The details of shear design is given below:
First of all, we have to check if the condition Vu  VuR is satisfied
For our beam, maximum shear force Vu will be at the support, and it is equal to the support reaction =405 kN

Now we calculate VuR,lim: (details here)
VuR,lim = τc,max bd

From table 20 of the code, for M25 concrete, τc,max =3.1 N/mm2
Thus we get VuR,lim =682000 N =682 kN. This is greater than Vu. Hence OK

We have used the maximum possible value (the support reaction) of Vu for the above check. For the design of stirrups, we will be using a lesser value (the shear force at the critical section, which is at a distance d from the face of the support) of Vu. The check is satisfied for the maximum possible value. So it will be satisfied for the Vu at critical section also. So we can proceed with the design.

We will now draw the Shear force diagram for the beam:
The data required for drawing the SF diagram are the following:
Total Factored udl =wu =135 kN/m
Effective span =l =6000 mm

In the above diagram, points A and C have a 'y' coordinate of 405 kN, which is the support reaction.

It may be noted that the equation of the above shear force plot is: y =405 -135x - - - (1)
• 405 is the support reaction
• 135 is the udl

Now we will consider Vuc, the contribution from concrete:
The bottom tensile steel is given uninterrupted from support to support. So Ast will be the same at whichever section that we take.  This means that the shear stress contributed by concrete will be the same at whichever section that we take. So the graph of Vuc will be a horizontal line.

We have Vuc =τcbd (Details here). We have to calculate τc. For this, we look at table 19 of the code.

pt = 100Ast/bd =1.785

1.750   0.7800
1.785   0.7856
2.000   0.8200. So we get τc =0.7856 N/mm2.

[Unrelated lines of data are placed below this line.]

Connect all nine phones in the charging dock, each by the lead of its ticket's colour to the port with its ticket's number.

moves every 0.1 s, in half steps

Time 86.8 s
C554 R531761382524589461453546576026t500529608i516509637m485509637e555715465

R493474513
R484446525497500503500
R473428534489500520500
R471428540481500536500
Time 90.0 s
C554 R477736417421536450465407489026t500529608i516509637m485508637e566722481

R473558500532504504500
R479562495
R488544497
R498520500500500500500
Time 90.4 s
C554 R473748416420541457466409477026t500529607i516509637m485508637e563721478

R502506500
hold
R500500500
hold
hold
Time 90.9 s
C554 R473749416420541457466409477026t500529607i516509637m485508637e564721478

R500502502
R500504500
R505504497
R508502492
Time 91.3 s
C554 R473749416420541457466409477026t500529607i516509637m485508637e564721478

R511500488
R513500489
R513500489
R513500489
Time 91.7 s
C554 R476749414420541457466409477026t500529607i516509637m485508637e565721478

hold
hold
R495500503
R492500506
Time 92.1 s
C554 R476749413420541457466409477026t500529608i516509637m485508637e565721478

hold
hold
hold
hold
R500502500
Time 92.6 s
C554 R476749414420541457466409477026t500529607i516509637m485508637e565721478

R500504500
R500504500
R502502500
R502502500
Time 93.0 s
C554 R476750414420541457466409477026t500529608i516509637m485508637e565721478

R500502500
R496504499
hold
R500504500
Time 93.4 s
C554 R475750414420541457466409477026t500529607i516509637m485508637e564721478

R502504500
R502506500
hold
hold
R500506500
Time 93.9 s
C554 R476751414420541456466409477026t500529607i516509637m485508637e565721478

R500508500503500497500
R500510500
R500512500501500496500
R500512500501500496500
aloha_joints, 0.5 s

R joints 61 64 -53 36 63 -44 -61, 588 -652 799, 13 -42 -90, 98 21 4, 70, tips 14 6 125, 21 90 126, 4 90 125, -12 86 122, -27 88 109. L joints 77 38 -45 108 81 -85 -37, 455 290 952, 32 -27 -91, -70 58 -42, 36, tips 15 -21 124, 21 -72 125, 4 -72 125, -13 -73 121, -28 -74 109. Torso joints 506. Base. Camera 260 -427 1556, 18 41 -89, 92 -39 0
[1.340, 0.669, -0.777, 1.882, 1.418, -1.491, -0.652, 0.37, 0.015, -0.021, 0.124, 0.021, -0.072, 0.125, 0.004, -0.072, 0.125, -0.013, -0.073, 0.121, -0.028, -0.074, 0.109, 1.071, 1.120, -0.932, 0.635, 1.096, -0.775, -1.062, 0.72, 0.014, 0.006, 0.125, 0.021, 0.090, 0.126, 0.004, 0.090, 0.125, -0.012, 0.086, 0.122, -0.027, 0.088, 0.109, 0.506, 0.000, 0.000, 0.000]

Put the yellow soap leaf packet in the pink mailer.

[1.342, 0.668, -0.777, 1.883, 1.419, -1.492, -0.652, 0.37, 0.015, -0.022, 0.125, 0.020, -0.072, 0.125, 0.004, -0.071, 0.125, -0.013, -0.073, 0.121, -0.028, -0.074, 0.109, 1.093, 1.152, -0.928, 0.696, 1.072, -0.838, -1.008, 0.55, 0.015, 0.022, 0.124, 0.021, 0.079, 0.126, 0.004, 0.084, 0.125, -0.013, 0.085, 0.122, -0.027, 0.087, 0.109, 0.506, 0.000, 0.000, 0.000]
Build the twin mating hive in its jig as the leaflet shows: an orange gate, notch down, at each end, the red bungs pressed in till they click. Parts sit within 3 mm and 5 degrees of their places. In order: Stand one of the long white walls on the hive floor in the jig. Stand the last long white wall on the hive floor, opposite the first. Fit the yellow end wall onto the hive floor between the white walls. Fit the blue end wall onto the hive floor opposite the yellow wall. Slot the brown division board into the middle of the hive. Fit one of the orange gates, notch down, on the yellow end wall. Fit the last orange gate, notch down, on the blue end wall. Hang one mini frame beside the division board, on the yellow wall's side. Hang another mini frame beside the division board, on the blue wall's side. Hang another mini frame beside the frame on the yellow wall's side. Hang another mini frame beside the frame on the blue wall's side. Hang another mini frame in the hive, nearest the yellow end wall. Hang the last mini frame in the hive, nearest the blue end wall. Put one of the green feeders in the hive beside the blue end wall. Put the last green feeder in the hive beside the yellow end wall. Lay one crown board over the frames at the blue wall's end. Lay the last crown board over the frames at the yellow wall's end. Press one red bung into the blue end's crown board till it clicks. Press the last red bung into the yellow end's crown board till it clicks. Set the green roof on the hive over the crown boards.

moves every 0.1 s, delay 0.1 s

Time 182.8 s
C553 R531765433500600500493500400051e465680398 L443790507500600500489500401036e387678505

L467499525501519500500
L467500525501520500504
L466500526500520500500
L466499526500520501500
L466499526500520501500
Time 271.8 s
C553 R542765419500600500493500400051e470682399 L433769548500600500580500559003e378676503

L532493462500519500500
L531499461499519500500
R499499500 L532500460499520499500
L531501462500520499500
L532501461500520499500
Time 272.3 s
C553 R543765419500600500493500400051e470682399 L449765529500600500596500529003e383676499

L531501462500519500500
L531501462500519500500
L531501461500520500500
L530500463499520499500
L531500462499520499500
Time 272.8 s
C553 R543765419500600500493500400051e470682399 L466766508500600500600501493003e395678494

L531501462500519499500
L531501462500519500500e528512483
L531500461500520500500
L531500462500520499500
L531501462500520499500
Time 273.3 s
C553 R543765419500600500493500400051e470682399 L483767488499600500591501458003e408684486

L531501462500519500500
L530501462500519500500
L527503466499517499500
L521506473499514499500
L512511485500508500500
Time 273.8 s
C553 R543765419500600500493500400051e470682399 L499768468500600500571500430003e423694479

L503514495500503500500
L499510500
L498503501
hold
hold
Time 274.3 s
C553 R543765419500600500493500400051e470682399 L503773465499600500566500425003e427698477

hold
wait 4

Thus Vuc = 172,832.000 N =172.832 kN
So the plot of Vuc will be as follows:

In the above diagram, points D and D' have a 'y' coordinate of 172.832 which is the value of Vuc.
It may be noted that the equation of the above plot is: 
• y =172.83 upto the mid span and 
• y = -172.83 from the mid span to the end support. 

Now we superimpose Vuc on Vu, as shown in the fig. below:

In the above fig., the point of intersection of the two plots is at 'E'.  'E' has a y coordinate of 172.83. This we can obtain without any calculations because 'E' lies on the plot of Vuc, on which all points have same y value

Now we will find the x coordinate. For this, we put the above value for 'y' , and solve for 'x' in the equation (1) for Vu that we wrote earlier:
y =405 -135x
Solving we get x = 1.720 m

Another method is to use similar triangles AOB and ADE as shown:
After point E, the applied shear force Vu becomes less than Vuc

We can see that the beam is symmetrical about the midpoint. So we need to consider only one half for the shear design. This will give us more space to work on. So the above fig. is modified as shown below:

[It may be noted that, we are able to work with one half of the span because the beam is symmetrical, and the loading is also symmetrical. These conditions may not be obtained always. For example, if in a continuous beam, the spans are unequal and/or the loading is unequal, we will not be able to get a symmetrical BM and SF diagram.]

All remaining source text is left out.